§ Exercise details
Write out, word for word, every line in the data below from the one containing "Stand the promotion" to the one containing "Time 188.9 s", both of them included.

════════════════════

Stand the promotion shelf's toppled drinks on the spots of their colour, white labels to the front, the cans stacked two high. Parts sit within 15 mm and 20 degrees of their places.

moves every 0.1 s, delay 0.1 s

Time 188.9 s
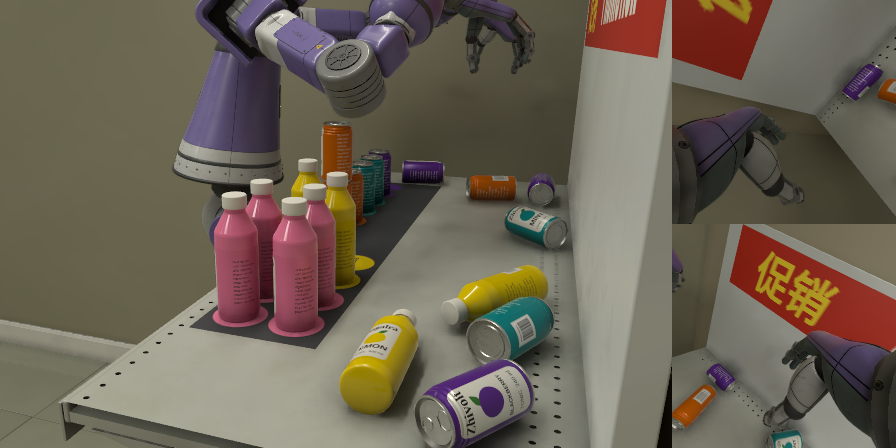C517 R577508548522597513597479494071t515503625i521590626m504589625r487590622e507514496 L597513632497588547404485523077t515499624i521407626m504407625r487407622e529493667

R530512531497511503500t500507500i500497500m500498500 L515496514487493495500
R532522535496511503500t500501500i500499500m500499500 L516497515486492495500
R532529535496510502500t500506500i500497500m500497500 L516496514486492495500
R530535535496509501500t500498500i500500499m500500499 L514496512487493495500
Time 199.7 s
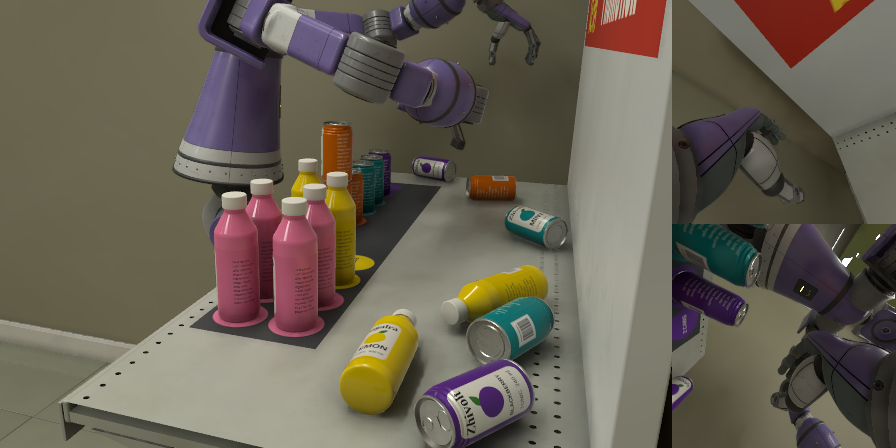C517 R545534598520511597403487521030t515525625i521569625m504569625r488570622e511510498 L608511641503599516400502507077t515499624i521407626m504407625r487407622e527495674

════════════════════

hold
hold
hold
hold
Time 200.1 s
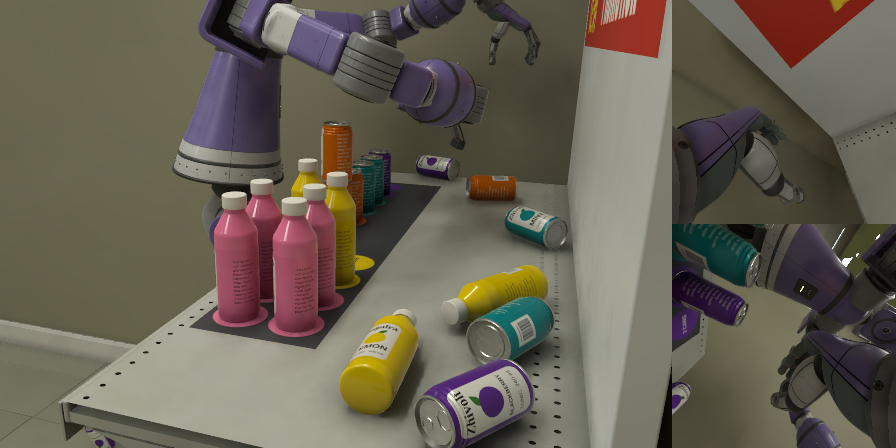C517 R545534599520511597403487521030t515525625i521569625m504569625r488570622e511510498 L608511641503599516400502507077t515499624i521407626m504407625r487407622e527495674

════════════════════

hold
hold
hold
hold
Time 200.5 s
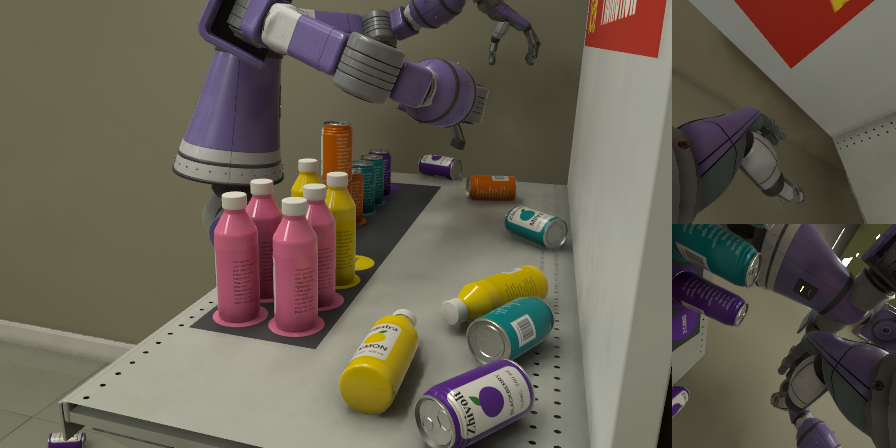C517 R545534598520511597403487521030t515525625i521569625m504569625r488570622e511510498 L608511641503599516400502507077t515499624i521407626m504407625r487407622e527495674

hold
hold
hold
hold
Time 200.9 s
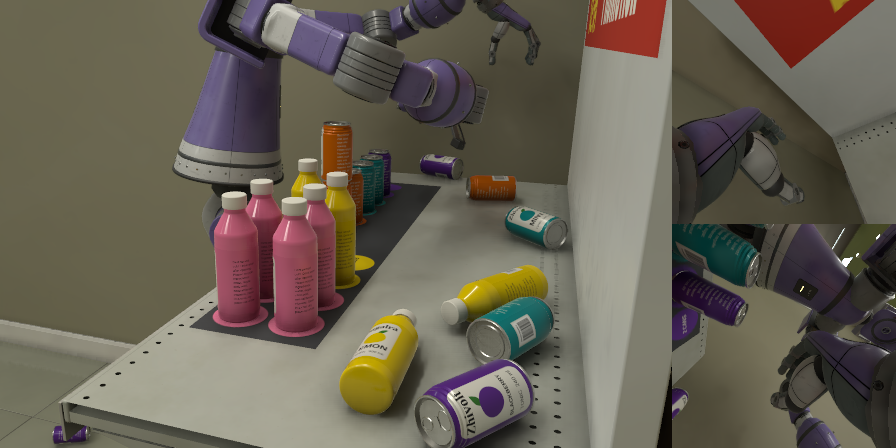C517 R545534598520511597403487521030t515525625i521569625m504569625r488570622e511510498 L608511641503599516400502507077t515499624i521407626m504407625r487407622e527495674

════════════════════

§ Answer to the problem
Stand the promotion shelf's toppled drinks on the spots of their colour, white labels to the front, the cans stacked two high. Parts sit within 15 mm and 20 degrees of their places.

moves every 0.1 s, delay 0.1 s

Time 188.9 s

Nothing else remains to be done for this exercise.